Generally, most income, assets, and debts obtained during the marriage is marital property. Property that was individually acquired prior to the marriage will be treated as separate property and not subject to an equitable distribution. However, separate property may be classified as marital property under various circumstances, such as listing both parties as an owner, or commingling the separate property with marital assets. See Farrior v. Farrior. Comingling is an important consideration when filing for divorce when you own a home. Generally, when equal access to the separate property is granted to the spouse it may lose its separate identity and become marital property. See Amato v. Amato. Determining whether or not separate property has been commingled with marital property is based on the specific facts of each case. Therefore, it is best to seek the counsel of an experienced Tampa divorce attorney for information based on your specific circumstances.

How Real Estate is Treated in a Florida Divorce When You Own a Home

Divorce when you own a home can include property that is held as tenants by the entireties. If the title to the home is held as tenants by the entireties it will be presumed to be a marital asset. This will be true even for property that was acquired prior to the marriage. The party asserting a home held as tenancy by entireties is not marital property will have the burden of overcoming the presumption that it is marital property.

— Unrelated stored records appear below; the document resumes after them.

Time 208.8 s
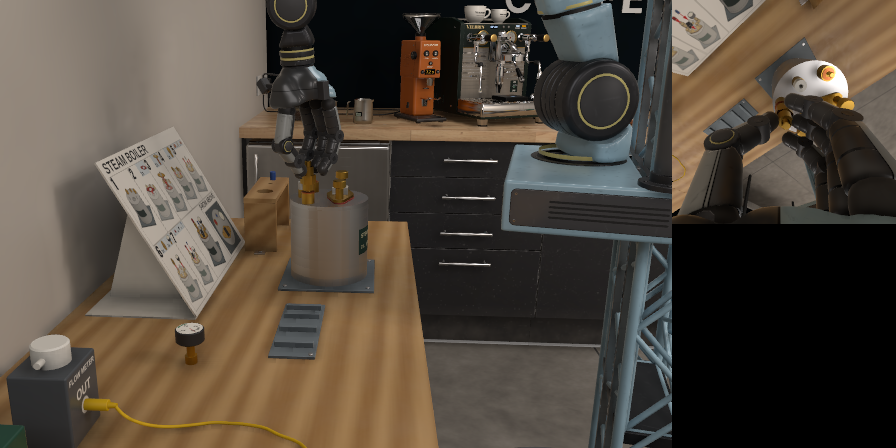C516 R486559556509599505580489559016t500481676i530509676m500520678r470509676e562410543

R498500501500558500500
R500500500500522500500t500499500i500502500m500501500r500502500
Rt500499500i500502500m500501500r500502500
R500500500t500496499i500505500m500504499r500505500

On the other hand, real estate acquired prior the marriage that does not include the other spouse on the title will be presumed to be separate property, even if both spouses live in the property. See Abdnour v. Abdnour.  In circumstances such as this, the spouse will typically need to show the home was purchased with joint funds to overcome the presumption of separate property.

Real estate that is determined to be separate property may still be subject to a partial distribution in a Florida divorce when you own a home. For instance, if marital funds were used to pay down the mortgage balance, the equity gained in the home will be subject to an equitable distribution. See Mitchell v. Mitchell. Additionally, when marital funds or labor are used to improve the property, the increase in value due to such expenditures may be treated as marital property and subject to an equitable distribution.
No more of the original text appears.